Woman pressing hands together in gesture of thanks.

I wasn’t surprised today to learn that a new study has found a connection between gratitude and patience. After all, if you value what you have, which is what gratitude accomplishes for us, then there’s less emotional need to go seeking something else.

The study, carried out by a team of researchers from Northeastern University, the University of California, Riverside, and Harvard Kennedy School, looked specifically at financial impatience. Financial impatience is a well-known phenomenon where larger rewards in the future are considered less important than smaller rewards in the present.

Participants in the study chose between receiving a larger sum in the future, or a smaller sum now.

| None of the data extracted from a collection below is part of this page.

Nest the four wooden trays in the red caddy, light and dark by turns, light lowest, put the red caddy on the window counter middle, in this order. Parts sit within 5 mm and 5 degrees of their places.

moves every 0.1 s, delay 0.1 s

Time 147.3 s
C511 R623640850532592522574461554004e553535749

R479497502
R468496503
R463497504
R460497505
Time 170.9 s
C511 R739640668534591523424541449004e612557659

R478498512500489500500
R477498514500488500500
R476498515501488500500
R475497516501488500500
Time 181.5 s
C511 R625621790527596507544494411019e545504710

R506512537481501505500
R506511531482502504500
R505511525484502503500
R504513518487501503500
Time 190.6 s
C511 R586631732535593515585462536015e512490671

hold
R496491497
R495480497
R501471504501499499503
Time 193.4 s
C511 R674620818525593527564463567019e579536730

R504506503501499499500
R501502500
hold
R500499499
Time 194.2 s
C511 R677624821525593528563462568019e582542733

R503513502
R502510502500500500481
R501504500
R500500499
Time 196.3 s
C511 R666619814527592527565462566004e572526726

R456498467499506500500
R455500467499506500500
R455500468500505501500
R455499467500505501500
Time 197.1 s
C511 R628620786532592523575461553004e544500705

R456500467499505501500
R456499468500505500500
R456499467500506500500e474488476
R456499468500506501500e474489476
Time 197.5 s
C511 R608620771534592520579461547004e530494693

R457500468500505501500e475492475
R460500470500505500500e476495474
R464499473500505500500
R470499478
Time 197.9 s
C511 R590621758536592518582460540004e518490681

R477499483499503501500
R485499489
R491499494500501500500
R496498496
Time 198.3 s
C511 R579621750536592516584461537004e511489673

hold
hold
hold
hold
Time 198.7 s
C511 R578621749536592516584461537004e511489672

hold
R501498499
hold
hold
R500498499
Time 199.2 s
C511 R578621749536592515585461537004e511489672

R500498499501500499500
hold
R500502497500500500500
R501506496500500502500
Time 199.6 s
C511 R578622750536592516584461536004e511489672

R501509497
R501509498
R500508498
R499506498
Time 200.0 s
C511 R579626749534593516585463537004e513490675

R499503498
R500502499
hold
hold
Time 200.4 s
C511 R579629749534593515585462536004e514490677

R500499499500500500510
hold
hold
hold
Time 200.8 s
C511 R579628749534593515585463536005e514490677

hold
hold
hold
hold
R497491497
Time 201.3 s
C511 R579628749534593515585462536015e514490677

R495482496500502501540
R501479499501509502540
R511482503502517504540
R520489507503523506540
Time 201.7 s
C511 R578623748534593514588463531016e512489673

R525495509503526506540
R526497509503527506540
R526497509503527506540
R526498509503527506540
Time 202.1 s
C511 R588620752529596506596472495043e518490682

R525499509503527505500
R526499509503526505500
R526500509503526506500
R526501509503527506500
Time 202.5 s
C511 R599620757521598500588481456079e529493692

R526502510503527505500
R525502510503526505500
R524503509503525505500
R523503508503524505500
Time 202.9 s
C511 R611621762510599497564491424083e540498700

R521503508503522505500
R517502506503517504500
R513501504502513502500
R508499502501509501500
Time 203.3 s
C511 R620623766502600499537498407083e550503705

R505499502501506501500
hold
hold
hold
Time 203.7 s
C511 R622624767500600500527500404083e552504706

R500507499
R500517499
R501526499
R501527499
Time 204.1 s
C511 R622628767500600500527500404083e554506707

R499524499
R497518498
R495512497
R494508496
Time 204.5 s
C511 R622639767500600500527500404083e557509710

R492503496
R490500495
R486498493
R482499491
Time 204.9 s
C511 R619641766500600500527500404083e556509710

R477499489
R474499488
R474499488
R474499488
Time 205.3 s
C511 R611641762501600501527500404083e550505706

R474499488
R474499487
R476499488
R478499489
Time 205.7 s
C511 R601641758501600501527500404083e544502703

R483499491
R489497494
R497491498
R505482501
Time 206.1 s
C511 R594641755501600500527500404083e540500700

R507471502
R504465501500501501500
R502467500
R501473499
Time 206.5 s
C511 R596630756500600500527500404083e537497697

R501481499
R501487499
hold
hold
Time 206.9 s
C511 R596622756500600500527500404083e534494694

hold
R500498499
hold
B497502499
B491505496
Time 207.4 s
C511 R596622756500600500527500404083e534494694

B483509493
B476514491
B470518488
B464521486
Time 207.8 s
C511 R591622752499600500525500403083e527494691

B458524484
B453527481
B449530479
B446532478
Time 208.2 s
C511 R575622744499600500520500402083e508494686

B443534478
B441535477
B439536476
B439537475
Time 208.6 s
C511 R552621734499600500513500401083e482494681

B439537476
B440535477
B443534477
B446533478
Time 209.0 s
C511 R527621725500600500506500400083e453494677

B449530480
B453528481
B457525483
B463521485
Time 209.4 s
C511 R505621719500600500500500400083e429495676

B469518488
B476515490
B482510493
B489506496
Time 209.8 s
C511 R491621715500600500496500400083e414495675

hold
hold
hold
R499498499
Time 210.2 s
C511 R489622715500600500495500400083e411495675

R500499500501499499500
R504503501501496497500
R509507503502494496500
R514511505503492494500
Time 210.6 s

The researchers used real money so that the participants would experience real motivation (and real impatience).

Before they made their choice, the participants were randomly assigned to one of three groups where they wrote about an event from their past that made them feel grateful, or happy, or neutral.

The neutral and happy groups showed a strong preference for immediate payouts, but those feeling grateful showed more patience. For example, grateful people required $63 immediately to forgo receiving $85 in three months, whereas neutral and happy people required only $55 to forgo the future gain. Positive feelings alone were not enough to enhance patience, as happy participants were just as impatient as those in the neutral condition.

What’s more, the degree of patience exhibited was directly related to the amount of gratitude any individual felt. The more grateful a participant felt after the writing exercise, the more likely they were to wait for the delayed reward.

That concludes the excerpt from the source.